Main supervisor: Anders Mörtberg

Dependent type theory is a foundation for constructive mathematics that underlies many modern proof assistants (Agda, Coq, Lean, …). These systems allow for interactive development of proofs from mathematics and computer science so that all of the steps are verified to be logically sound. In recent years new type theories and models for these theories have been developed using ideas from topology and homotopy theory, leading to a new area called Homotopy Type Theory and Univalent Foundations (HoTT/UF). As part of these new developments various Cubical Type Theories (CTT) have been designed, leading to the adaptation of these ideas in modern proof assistants. For instance, the dependently typed programming language Agda now comes with a cubical mode. These new developments enable many interesting possibilities for doing constructive HoTT/UF and the PhD project would involve studying this further. More specific project ideas include:

1. Computing using CTT: of particular interest is the "Brunerie number" (a synthetic definition of $n \in \mathbb{Z}$ such that $\pi_4(\mathbb{S}^3) = \mathbb{Z}/n\mathbb{Z}$). Despite considerable efforts all attempts to compute this number using a computer have so far been unfruitful. Solving this problem is of great interest as it will open up the possibility of doing more synthetic mathematics in type theory using computational methods.

2. Study metatheoretical properties of type theory in general and CTT in particular. For example, analyze the relationships between the constructive cubical set models with the Kan simplicial set model of HoTT/UF.

3. Explore the consequences of constructive HoTT/UF using Cubical Agda by doing various formalization projects in both mathematics and computer science. For instance, using higher inductive types to do constructive synthetic homotopy theory or to represent programming
languages quotiented by beta-eta equality.

4. Develop better support for CTT in modern proof assistants. As part of this one will have to answer many interesting questions related to typechecking, unification, etc., for CTT.

The project will be carried out in the newly formed Computational Mathematics division. It will also be possible to collaborate with other groups in the department, such as the Mathematical Logic group (with experts on constructive mathematics and type theory like Per Martin-Löf and Peter LeFanu Lumsdaine) and the Algebra, Geometry, Topology, and Combinatorics group.
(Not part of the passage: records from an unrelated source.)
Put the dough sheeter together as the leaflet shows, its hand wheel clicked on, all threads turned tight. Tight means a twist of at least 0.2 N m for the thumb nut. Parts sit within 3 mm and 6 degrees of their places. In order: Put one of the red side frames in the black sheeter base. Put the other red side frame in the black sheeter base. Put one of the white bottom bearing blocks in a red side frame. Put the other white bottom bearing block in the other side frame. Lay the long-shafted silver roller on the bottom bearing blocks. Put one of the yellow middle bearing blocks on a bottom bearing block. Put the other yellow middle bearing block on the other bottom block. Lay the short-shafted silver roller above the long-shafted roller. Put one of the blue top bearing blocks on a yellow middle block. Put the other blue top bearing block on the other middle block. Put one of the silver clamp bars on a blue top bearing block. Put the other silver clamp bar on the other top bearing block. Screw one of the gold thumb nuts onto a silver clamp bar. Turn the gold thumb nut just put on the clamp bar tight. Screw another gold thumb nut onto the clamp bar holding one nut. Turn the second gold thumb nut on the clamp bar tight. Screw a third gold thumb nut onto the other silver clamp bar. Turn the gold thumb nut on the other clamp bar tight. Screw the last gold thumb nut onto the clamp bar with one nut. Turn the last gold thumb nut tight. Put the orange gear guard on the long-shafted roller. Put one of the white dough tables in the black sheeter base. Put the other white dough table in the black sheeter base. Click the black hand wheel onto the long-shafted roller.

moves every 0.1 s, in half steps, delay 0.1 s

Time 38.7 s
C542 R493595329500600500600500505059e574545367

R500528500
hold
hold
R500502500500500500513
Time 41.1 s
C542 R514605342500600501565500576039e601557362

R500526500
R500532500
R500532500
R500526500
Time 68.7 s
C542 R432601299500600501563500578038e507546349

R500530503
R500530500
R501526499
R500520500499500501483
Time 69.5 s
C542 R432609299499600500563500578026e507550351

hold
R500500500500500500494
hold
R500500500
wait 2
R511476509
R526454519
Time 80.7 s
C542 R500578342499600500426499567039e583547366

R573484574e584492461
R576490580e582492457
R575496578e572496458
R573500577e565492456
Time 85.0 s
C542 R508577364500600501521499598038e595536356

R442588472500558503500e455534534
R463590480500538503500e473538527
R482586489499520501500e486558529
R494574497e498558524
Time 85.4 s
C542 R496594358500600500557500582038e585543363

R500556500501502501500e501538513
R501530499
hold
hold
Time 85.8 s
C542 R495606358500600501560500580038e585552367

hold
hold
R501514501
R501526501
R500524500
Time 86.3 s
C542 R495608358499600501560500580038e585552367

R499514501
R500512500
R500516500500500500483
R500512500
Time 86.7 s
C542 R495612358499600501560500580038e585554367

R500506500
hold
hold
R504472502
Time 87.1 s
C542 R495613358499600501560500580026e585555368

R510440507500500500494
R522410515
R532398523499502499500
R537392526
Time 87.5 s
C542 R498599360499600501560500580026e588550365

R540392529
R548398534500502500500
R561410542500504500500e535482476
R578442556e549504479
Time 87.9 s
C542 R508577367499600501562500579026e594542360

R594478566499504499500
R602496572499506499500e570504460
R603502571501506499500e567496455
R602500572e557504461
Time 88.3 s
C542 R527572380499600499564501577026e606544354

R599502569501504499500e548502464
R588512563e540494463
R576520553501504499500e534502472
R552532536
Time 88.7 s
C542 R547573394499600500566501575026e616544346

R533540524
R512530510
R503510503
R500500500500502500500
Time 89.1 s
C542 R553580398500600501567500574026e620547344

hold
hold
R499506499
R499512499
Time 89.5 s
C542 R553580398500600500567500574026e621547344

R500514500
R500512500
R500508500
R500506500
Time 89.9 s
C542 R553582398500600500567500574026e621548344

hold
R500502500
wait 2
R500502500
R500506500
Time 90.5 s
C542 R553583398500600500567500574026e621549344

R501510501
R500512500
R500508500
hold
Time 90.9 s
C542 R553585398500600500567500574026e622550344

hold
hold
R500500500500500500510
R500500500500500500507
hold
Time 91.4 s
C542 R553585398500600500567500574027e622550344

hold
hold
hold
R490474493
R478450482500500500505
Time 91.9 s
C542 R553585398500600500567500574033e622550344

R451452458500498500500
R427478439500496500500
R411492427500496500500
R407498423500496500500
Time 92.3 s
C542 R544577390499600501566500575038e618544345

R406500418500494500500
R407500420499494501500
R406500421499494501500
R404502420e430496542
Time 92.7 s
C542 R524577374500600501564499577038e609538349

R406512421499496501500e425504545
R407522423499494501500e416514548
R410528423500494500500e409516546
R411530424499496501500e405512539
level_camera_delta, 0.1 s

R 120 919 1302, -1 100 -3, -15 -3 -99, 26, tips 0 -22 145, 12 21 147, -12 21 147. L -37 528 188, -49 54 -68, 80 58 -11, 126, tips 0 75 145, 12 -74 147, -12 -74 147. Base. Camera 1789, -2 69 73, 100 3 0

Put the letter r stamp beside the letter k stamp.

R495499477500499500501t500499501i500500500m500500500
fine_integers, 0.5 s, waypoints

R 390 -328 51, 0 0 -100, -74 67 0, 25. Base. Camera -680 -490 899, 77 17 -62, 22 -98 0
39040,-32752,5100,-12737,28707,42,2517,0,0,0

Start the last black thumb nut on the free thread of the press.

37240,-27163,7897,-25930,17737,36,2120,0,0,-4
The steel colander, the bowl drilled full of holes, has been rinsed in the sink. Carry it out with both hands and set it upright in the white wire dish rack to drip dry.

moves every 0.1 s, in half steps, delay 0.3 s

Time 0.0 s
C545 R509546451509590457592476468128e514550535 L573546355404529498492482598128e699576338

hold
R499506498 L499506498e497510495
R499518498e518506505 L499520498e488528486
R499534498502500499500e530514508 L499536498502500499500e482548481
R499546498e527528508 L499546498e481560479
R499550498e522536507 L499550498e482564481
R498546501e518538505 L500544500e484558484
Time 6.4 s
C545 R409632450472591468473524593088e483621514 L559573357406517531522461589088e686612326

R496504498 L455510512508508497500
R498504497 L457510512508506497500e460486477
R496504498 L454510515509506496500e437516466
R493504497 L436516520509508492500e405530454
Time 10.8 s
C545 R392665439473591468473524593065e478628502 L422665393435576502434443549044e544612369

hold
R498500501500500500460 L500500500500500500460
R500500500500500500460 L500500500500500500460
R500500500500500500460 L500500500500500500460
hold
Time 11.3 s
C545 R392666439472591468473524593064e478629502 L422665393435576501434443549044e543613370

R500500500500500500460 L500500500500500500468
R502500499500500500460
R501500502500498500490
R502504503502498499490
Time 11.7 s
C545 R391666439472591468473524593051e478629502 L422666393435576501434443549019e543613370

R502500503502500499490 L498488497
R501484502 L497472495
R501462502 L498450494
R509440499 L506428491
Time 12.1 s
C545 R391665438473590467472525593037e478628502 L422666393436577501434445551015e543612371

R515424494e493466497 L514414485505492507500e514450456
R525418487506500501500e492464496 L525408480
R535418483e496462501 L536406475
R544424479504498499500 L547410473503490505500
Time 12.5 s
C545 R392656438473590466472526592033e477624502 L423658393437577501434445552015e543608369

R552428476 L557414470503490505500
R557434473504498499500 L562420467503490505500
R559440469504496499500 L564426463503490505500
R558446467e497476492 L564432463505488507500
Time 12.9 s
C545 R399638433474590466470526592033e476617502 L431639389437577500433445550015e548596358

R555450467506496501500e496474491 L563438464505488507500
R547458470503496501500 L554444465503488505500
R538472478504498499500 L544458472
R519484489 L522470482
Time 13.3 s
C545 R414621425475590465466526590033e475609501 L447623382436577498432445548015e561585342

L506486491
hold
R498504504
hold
### Computational problems in evolution relating to the role of gene duplications in coevolutionary interactions

We have in past projects developed models and tools for analyzing gene evolution with respect to species evolution, explicitly taking gene duplications, transfers, and losses into account. Using techniques from statistical learning and inference, the PhD candidate will adapt and extend this work for other types of data and new question in evolution. Working with experts on the evolution of Pieridae butterflies and their Brassicales hostplants, we want to address detailed questions regarding the evolutionary history of Pieridae genes, in particular relating to gene duplication and functional innovation. The aim is to better understand the genetic and evolutionary basis of what drives the diversification of much of life on Earth.

The project is carried out in collaboration with Prof Christopher Wheat at the Department of Zoology, who has recently hired a PhD student to work on the biological analysis part of the project. The goal is to have both PhD students work together and share insights between their two fields.